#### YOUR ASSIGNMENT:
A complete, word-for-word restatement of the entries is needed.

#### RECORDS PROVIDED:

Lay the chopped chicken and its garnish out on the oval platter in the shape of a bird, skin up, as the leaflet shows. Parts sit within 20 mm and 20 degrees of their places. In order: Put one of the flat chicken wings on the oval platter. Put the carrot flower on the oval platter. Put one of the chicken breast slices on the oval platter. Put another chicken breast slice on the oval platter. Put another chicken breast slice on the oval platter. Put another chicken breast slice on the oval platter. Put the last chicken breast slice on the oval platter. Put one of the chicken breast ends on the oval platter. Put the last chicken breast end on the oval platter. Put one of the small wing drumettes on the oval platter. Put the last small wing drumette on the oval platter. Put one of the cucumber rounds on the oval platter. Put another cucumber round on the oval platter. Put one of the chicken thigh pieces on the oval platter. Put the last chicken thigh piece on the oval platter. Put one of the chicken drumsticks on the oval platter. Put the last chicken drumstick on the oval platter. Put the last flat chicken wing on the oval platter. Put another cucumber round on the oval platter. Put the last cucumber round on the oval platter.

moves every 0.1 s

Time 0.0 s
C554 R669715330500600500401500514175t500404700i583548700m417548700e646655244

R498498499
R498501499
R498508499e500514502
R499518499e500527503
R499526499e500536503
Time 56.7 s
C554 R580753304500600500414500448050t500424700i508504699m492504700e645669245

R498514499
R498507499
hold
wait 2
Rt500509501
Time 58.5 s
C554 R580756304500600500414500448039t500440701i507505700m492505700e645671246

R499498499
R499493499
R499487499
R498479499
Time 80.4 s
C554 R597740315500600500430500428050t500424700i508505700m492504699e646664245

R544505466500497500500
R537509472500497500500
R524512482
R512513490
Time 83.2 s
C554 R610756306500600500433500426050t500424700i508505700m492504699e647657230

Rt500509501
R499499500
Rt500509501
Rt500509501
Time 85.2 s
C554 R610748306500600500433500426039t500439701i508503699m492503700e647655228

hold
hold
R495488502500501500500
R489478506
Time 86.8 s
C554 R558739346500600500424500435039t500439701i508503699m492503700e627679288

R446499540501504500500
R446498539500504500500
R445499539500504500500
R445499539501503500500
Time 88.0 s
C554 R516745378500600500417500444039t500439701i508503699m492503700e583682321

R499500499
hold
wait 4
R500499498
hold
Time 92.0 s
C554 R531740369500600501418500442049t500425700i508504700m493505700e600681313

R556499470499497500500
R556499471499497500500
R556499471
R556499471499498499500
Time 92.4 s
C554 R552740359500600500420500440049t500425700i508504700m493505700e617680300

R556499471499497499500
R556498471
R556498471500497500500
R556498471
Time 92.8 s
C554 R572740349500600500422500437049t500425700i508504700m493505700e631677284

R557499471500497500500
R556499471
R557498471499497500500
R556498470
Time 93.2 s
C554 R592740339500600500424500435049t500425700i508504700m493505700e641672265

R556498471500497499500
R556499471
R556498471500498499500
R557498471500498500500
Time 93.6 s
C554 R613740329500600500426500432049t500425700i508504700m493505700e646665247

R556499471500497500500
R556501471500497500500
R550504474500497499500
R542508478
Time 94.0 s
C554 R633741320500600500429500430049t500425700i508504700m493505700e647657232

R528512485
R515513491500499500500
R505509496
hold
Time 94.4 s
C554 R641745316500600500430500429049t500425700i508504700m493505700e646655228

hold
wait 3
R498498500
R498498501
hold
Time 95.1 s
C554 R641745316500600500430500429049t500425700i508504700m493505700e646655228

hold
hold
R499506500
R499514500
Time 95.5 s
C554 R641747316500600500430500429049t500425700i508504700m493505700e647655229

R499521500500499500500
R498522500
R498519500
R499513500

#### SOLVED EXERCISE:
Lay the chopped chicken and its garnish out on the oval platter in the shape of a bird, skin up, as the leaflet shows. Parts sit within 20 mm and 20 degrees of their places. In order: Put one of the flat chicken wings on the oval platter. Put the carrot flower on the oval platter. Put one of the chicken breast slices on the oval platter. Put another chicken breast slice on the oval platter. Put another chicken breast slice on the oval platter. Put another chicken breast slice on the oval platter. Put the last chicken breast slice on the oval platter. Put one of the chicken breast ends on the oval platter. Put the last chicken breast end on the oval platter. Put one of the small wing drumettes on the oval platter. Put the last small wing drumette on the oval platter. Put one of the cucumber rounds on the oval platter. Put another cucumber round on the oval platter. Put one of the chicken thigh pieces on the oval platter. Put the last chicken thigh piece on the oval platter. Put one of the chicken drumsticks on the oval platter. Put the last chicken drumstick on the oval platter. Put the last flat chicken wing on the oval platter. Put another cucumber round on the oval platter. Put the last cucumber round on the oval platter.

moves every 0.1 s

Time 0.0 s
C554 R669715330500600500401500514175t500404700i583548700m417548700e646655244

R498498499
R498501499
R498508499e500514502
R499518499e500527503
R499526499e500536503
Time 56.7 s
C554 R580753304500600500414500448050t500424700i508504699m492504700e645669245

R498514499
R498507499
hold
wait 2
Rt500509501
Time 58.5 s
C554 R580756304500600500414500448039t500440701i507505700m492505700e645671246

R499498499
R499493499
R499487499
R498479499
Time 80.4 s
C554 R597740315500600500430500428050t500424700i508505700m492504699e646664245

R544505466500497500500
R537509472500497500500
R524512482
R512513490
Time 83.2 s
C554 R610756306500600500433500426050t500424700i508505700m492504699e647657230

Rt500509501
R499499500
Rt500509501
Rt500509501
Time 85.2 s
C554 R610748306500600500433500426039t500439701i508503699m492503700e647655228

hold
hold
R495488502500501500500
R489478506
Time 86.8 s
C554 R558739346500600500424500435039t500439701i508503699m492503700e627679288

R446499540501504500500
R446498539500504500500
R445499539500504500500
R445499539501503500500
Time 88.0 s
C554 R516745378500600500417500444039t500439701i508503699m492503700e583682321

R499500499
hold
wait 4
R500499498
hold
Time 92.0 s
C554 R531740369500600501418500442049t500425700i508504700m493505700e600681313

R556499470499497500500
R556499471499497500500
R556499471
R556499471499498499500
Time 92.4 s
C554 R552740359500600500420500440049t500425700i508504700m493505700e617680300

R556499471499497499500
R556498471
R556498471500497500500
R556498471
Time 92.8 s
C554 R572740349500600500422500437049t500425700i508504700m493505700e631677284

R557499471500497500500
R556499471
R557498471499497500500
R556498470
Time 93.2 s
C554 R592740339500600500424500435049t500425700i508504700m493505700e641672265

R556498471500497499500
R556499471
R556498471500498499500
R557498471500498500500
Time 93.6 s
C554 R613740329500600500426500432049t500425700i508504700m493505700e646665247

R556499471500497500500
R556501471500497500500
R550504474500497499500
R542508478
Time 94.0 s
C554 R633741320500600500429500430049t500425700i508504700m493505700e647657232

R528512485
R515513491500499500500
R505509496
hold
Time 94.4 s
C554 R641745316500600500430500429049t500425700i508504700m493505700e646655228

hold
wait 3
R498498500
R498498501
hold
Time 95.1 s
C554 R641745316500600500430500429049t500425700i508504700m493505700e646655228

hold
hold
R499506500
R499514500
Time 95.5 s
C554 R641747316500600500430500429049t500425700i508504700m493505700e647655229

R499521500500499500500
R498522500
R498519500
R499513500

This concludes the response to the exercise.